„Nie błędy pilotów były przyczyną tej katastrofy. Tutaj doszło do działania czynników zewnętrznych i one spowodowały katastrofę i połamanie samolotu na taką ilość części” – mówi w rozmowie z dziennikarzem RMF FM Małgorzata Wasserman, córka Zbigniewa Wassermana, który zginął w katastrofie 10 kwietnia. Jak mówi, dla przyczyn katastrofy szkolenie pilotów, czy ich brak, nie ma znaczenia. „Muszę powiedzieć, że stawianie zarzutów pilotom nieżyjącym na tym etapie jest zachowaniem, które mnie się w głowie nie mieści” – dodaje.
Maciej Grzyb RMF FM: Jak pani skomentuje zarzuty, że to piloci byli winni tej katastrofie?
Małgorzata Wasserman: Wedle mnie i wedle mojej znajomości materiału, zarówno zgromadzonego w prokuraturze, jak i przez te ośrodki, które prowadzą swoje badania niezależne, nie błędy pilotów były przyczyną tej katastrofy. Tutaj doszło do działania czynników zewnętrznych i one spowodowały katastrofę i połamanie samolotu na taką ilość części.
Zewnętrzne, czyli jakie?
Doszło do fragmentaryzacji samolotu w powietrzu i na to jest szereg dowodów i faktów, które są niepodważalne. Chcę powiedzieć, że jeżeli potwierdzą się, a uważam, że na tym etapie po pięciu latach, można powiedzieć, że prawdopodobieństwo jest bardzo wysokie, że doszło do rozerwania samolotu w powietrzu. W tej sytuacji ewentualne szkolenia lub brak ich po stronie pilotów nie ma dla przyczyny większego znaczenia. Muszę powiedzieć, że stawianie zarzutów pilotom nieżyjącym na tym etapie jest zachowaniem, które mnie się w głowie nie mieści. Po pierwsze chcę zauważyć, że sama prokuratura mówi, że ma materiał dowodowy zgromadzony nie w całości. Mówi o tym, że sama będzie uzupełniać opinie. Mówi o tym, że oczekuje na realizację wniosków dowodowych z zagranicy. W związku z powyższym, jeszcze wynik końcowy tego postępowania może się zmienić. Nie wiem czemu służyła dzisiejsza konferencja prasowa. Natomiast uważam, że jest zdecydowanie przedwcześnie, aby mówić o winie pilotów i o tym, że to zachowanie było bezpośrednią przyczyną katastrofy.
Jest pani zaskoczona, że za sterami byli ludzie, którzy tak naprawdę nie powinni pilotować tego samolotu?
Panie redaktorze, nie potrafię się do tego ustosunkować. Na ten moment chciałabym zobaczyć, w jakim zakresie te obowiązki są niedopełnione i na ile to niedopełnienie po pierwsze, było pewną rutyną, a po drugie mogło mieć jakiekolwiek przełożenie na to, co się wydarzyło 10 kwietnia i na śmierć polskiej delegacji.
Zarzuty usłyszą także rosyjscy kontrolerzy?
Myślę, że to jest pewnego rodzaju ukłon ze strony prokuratury w stosunku do społeczeństwa polskiego.

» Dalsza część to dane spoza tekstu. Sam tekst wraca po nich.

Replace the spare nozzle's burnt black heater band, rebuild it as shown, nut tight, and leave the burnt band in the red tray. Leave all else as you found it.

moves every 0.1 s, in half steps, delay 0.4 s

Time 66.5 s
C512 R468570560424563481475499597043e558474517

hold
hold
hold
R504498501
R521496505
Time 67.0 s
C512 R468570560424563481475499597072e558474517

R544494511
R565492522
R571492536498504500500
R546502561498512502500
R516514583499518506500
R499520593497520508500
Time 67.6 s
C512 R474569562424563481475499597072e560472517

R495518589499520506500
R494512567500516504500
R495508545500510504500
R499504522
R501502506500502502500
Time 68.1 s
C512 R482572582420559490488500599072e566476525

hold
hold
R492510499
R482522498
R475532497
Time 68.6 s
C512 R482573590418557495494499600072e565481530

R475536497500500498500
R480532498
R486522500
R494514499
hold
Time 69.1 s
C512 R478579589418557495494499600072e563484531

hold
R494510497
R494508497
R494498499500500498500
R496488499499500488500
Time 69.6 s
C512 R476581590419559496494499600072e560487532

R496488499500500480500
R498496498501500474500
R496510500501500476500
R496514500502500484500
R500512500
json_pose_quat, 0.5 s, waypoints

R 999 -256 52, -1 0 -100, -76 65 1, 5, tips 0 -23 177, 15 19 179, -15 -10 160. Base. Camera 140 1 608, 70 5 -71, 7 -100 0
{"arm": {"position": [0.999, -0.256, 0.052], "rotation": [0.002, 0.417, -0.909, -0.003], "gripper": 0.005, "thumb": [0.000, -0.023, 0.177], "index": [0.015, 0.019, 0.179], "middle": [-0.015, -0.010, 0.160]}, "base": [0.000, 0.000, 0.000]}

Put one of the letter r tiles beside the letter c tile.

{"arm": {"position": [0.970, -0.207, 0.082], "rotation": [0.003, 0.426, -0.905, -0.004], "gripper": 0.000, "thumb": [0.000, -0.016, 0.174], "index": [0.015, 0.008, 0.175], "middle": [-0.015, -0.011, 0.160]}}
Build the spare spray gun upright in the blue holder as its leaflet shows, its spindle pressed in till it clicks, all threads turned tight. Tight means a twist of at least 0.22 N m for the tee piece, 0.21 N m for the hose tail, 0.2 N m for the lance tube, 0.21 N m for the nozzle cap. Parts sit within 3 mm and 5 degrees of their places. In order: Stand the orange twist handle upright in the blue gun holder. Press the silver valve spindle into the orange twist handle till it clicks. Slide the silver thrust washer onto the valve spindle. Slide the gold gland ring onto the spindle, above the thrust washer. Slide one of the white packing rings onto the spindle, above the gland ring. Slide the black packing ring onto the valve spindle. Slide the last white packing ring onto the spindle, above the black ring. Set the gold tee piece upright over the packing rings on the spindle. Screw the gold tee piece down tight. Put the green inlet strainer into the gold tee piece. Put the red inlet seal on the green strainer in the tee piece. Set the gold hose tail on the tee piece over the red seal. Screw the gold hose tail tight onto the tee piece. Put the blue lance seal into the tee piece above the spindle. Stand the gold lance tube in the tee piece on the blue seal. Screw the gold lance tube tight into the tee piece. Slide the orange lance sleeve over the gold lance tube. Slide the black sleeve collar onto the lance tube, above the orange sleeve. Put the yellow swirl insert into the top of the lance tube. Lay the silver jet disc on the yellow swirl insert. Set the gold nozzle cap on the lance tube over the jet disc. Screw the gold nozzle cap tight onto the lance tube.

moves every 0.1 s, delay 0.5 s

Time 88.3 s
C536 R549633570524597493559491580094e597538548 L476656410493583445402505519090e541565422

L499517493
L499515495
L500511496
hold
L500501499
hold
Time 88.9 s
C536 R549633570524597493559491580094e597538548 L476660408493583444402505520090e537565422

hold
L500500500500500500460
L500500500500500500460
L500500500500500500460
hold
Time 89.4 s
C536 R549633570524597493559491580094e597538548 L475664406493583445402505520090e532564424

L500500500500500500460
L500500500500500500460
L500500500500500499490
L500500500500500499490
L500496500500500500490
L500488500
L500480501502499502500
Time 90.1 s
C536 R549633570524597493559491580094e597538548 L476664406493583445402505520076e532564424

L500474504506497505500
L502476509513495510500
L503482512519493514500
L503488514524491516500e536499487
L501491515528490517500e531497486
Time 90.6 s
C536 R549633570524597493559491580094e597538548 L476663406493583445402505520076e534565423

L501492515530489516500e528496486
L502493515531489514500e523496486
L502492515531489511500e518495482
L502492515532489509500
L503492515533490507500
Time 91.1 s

To że lotnisko powinno być zamknięte, jest rzeczą oczywistą, ale ja nadal pozostaje przy tej tezie, że nie to było bezpośrednią przyczyną śmierci tych osób.
Nie błąd kontrolerów?
Ja uważam, że nie błąd kontrolerów. Ja uważam, że kontrolerzy powinni to lotnisko zamknąć. Tylko znowu musimy sobie odpowiedzieć na pytanie, czy nie zamknięcie tego lotniska było bezpośrednim skutkiem, było przyczyną tego, że 96 osób nie żyje. Czy też tak naprawdę oni nie dopełnili swojego obowiązku. To też jest kwestia badania konkretnych przesłanek. Myślę, że to jest taki gest ze strony prokuratury wojskowej, która chciałaby w jakiś sposób dać coś społeczeństwu polskiemu i nie mówić, że tak naprawdę tylko źli, od początku do końca, są Polacy, a Rosjanie są w porządku. Muszę powiedzieć, że to przejaw dobrej woli, bo do tej pory wszystkie organy badające tę katastrofę wybielały stronę rosyjską i obciążały ponad miarę, i w sposób niesprawiedliwy polskich pilotów, czy też urzędników.
Obciążony jest także Tomasz Arabski z kancelarii premiera.
To jest kolejny absurd postępowania smoleńskiego. Otóż prokuratura wojskowa tłumaczy, że nie może prowadzić postępowania wobec cywili. Otóż jeżeli jest taka konieczność, można połączyć te postępowania i my żeśmy o tym mówili, że rozłączanie i rozczłonkowywanie spowoduje bardzo duży problem. I mamy po raz pierwszy to, o czym ja już mówiłam pięć lat temu. To znaczy jedna prokuratura stwierdza, że ktoś popełnił przestępstwo, a druga nie, bo to o czym dzisiaj mówiono na konferencji, czyli kwestia wyłączenia szefa kancelarii premiera i postawienie mu zarzutów, jaki powinien być, wedle prokuratury wojskowej postawiony, jest już przesądzona przez prokuraturę cywilną, która powiedziała, że nie dopatrzyła się w zachowaniu pana ministra Arabskiego niedopełnienia obowiązków bądź przekroczenia uprawnień. Chcę powiedzieć, że na to wszystko nałożyła się jeszcze decyzja sądu, który miał odmienne zdanie od prokuratury cywilnej. I nie zapominajmy, że od pewnego czasu mamy prywatne oskarżenia. Nie jest tajemnicą, że również i ta osoba jest wśród osób objętych tym oskarżeniem. To znaczy, jego rola dla mnie była jasna, wystarczy przeczytać uzasadnienie sądu, które jakby odmawiało prawa prokuraturze do umorzenia tego postępowania. Sąd tam bardzo wyraźnie wskazał nie tylko na braki postępowania, ale przede wszystkim wskazał na błędną ocenę prokuratury tych zachowań, które ustaliła. I w przeciwieństwie do prokuratury sąd nie miał wątpliwości, że doszło do niedopełnienia obowiązków przez urzędników kancelarii pana premiera Donalda Tuska.